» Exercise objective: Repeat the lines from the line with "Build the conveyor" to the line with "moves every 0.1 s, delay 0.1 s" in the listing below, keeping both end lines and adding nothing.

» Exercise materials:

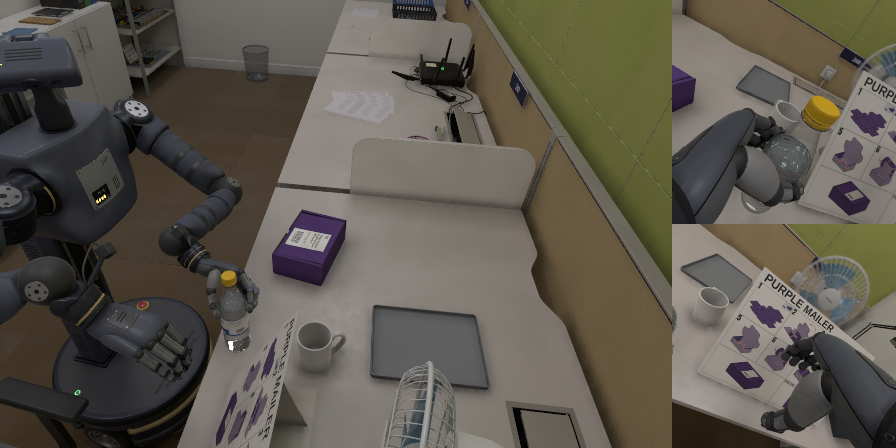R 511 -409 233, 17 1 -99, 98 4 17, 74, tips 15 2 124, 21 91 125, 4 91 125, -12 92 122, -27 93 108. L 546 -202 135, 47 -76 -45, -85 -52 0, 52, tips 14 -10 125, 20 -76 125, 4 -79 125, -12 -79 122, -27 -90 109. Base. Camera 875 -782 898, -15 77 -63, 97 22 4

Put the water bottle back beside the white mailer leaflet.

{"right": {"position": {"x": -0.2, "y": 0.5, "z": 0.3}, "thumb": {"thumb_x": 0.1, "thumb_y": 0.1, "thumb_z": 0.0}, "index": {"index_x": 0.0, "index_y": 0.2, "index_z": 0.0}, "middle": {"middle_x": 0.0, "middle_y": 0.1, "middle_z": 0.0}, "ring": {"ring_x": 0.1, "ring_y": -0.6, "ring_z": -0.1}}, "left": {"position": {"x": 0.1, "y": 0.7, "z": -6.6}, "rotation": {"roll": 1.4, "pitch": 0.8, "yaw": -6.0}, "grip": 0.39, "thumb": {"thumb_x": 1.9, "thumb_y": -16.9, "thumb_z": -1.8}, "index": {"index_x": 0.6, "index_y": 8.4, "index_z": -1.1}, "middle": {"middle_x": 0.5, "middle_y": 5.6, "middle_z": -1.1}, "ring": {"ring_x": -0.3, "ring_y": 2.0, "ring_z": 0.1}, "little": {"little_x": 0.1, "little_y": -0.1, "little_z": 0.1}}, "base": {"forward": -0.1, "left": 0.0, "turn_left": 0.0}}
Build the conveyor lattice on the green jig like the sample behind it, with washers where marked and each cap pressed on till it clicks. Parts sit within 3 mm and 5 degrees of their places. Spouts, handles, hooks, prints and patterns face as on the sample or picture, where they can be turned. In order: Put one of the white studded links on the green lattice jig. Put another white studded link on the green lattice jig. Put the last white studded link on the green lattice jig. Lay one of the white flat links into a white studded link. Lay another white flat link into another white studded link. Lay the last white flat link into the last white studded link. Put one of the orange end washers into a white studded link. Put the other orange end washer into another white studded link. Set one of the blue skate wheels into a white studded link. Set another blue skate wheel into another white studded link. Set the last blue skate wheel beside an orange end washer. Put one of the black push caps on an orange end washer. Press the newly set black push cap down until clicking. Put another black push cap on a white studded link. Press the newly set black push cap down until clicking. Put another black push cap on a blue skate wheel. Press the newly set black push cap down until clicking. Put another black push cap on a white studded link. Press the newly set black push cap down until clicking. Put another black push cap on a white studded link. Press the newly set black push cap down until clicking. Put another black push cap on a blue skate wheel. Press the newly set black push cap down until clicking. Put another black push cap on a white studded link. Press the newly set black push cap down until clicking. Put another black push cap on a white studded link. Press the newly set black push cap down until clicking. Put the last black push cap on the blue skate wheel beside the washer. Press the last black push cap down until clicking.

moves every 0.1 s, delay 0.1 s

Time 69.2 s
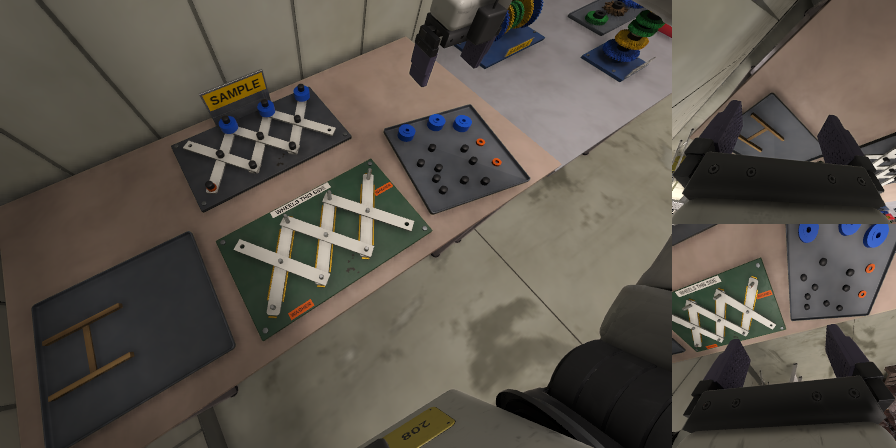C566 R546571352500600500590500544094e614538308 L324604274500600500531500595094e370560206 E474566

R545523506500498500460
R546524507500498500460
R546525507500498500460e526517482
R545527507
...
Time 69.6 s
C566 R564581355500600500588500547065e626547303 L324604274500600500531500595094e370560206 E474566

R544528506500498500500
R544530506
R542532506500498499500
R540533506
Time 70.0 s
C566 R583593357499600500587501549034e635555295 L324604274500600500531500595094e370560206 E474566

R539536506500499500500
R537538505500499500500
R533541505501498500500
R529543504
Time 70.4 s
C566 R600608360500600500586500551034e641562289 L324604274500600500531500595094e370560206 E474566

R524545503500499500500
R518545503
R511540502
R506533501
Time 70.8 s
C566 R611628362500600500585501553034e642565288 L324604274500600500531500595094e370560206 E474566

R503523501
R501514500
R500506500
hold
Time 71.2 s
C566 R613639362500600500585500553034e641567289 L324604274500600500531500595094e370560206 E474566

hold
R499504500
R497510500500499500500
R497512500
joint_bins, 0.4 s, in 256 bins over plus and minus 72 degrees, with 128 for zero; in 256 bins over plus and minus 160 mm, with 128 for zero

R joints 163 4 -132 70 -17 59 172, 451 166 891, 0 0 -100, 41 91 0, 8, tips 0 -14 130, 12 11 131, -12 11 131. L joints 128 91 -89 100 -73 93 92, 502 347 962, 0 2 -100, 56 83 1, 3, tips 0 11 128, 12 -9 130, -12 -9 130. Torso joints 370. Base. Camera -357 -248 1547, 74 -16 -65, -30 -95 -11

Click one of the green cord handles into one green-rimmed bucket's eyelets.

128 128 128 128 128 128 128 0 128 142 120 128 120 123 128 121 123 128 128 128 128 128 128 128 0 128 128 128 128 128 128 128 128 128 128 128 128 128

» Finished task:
Build the conveyor lattice on the green jig like the sample behind it, with washers where marked and each cap pressed on till it clicks. Parts sit within 3 mm and 5 degrees of their places. Spouts, handles, hooks, prints and patterns face as on the sample or picture, where they can be turned. In order: Put one of the white studded links on the green lattice jig. Put another white studded link on the green lattice jig. Put the last white studded link on the green lattice jig. Lay one of the white flat links into a white studded link. Lay another white flat link into another white studded link. Lay the last white flat link into the last white studded link. Put one of the orange end washers into a white studded link. Put the other orange end washer into another white studded link. Set one of the blue skate wheels into a white studded link. Set another blue skate wheel into another white studded link. Set the last blue skate wheel beside an orange end washer. Put one of the black push caps on an orange end washer. Press the newly set black push cap down until clicking. Put another black push cap on a white studded link. Press the newly set black push cap down until clicking. Put another black push cap on a blue skate wheel. Press the newly set black push cap down until clicking. Put another black push cap on a white studded link. Press the newly set black push cap down until clicking. Put another black push cap on a white studded link. Press the newly set black push cap down until clicking. Put another black push cap on a blue skate wheel. Press the newly set black push cap down until clicking. Put another black push cap on a white studded link. Press the newly set black push cap down until clicking. Put another black push cap on a white studded link. Press the newly set black push cap down until clicking. Put the last black push cap on the blue skate wheel beside the washer. Press the last black push cap down until clicking.

moves every 0.1 s, delay 0.1 s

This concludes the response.